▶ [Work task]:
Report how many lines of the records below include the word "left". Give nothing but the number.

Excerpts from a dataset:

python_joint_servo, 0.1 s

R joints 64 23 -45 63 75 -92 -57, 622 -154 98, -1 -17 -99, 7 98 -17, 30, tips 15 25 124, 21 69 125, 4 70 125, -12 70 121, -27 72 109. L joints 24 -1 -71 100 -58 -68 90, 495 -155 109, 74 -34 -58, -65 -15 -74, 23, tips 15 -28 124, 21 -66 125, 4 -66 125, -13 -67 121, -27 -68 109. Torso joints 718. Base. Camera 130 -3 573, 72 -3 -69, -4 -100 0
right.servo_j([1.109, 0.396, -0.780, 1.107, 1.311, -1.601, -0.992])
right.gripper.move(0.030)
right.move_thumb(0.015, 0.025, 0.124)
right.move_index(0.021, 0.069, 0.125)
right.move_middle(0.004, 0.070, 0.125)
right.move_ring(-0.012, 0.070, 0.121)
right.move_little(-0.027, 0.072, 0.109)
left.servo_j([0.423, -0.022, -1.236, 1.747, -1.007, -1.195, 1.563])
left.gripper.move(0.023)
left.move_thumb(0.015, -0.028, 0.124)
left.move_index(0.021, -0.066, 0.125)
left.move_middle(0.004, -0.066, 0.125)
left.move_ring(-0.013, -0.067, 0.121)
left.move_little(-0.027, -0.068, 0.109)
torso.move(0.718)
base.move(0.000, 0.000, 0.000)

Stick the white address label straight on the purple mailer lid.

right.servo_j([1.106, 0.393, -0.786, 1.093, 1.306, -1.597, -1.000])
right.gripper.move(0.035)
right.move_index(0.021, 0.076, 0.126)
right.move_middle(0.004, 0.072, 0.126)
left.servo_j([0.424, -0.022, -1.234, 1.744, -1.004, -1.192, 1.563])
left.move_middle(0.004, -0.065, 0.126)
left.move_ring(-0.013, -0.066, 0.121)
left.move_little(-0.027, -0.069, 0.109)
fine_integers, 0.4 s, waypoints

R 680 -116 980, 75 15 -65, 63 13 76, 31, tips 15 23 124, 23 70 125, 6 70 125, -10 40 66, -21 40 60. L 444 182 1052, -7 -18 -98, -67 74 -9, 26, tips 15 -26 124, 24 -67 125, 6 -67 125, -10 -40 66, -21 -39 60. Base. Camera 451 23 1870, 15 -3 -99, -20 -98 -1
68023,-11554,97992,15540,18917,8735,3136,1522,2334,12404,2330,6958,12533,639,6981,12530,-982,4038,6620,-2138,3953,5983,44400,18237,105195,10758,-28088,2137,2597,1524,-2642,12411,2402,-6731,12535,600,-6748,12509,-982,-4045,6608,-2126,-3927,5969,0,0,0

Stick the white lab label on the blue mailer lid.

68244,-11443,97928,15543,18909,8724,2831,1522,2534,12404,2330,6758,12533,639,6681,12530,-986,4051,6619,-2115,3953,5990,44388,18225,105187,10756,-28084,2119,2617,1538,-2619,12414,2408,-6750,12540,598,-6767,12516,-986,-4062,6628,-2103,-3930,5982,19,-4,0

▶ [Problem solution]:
11